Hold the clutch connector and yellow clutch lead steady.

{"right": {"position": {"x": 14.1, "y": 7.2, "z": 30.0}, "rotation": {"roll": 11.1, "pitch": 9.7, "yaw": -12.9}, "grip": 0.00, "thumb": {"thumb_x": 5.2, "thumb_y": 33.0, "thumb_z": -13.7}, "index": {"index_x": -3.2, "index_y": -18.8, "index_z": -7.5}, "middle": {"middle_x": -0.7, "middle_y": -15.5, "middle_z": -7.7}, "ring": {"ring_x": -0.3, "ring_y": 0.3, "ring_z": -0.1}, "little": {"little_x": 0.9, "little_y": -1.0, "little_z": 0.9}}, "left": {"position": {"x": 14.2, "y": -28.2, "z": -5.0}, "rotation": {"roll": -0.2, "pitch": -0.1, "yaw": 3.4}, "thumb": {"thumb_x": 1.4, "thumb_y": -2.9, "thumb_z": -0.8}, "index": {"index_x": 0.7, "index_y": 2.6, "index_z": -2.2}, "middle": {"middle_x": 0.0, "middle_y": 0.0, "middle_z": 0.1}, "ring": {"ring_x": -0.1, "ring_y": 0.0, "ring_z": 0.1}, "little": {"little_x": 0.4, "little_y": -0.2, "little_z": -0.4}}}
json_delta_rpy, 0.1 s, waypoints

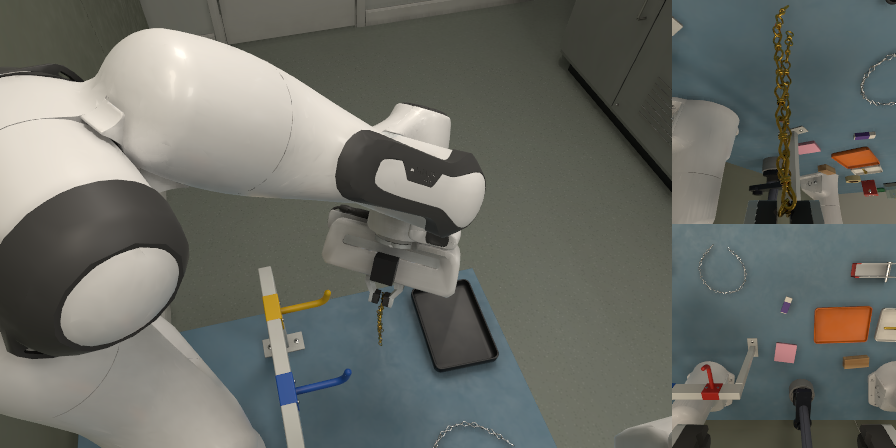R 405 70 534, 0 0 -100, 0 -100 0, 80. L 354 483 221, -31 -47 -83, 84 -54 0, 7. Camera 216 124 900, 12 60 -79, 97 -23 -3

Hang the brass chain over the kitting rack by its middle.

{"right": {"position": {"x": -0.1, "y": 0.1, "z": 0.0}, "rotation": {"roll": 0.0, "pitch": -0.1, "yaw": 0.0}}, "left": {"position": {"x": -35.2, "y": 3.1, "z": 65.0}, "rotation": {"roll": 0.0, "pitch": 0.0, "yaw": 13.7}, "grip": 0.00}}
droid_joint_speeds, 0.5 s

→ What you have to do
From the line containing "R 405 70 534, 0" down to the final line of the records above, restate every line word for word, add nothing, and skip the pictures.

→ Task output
R 405 70 534, 0 0 -100, 0 -100 0, 80. L 354 483 221, -31 -47 -83, 84 -54 0, 7. Camera 216 124 900, 12 60 -79, 97 -23 -3

Hang the brass chain over the kitting rack by its middle.

{"right": {"position": {"x": -0.1, "y": 0.1, "z": 0.0}, "rotation": {"roll": 0.0, "pitch": -0.1, "yaw": 0.0}}, "left": {"position": {"x": -35.2, "y": 3.1, "z": 65.0}, "rotation": {"roll": 0.0, "pitch": 0.0, "yaw": 13.7}, "grip": 0.00}}
droid_joint_speeds, 0.5 s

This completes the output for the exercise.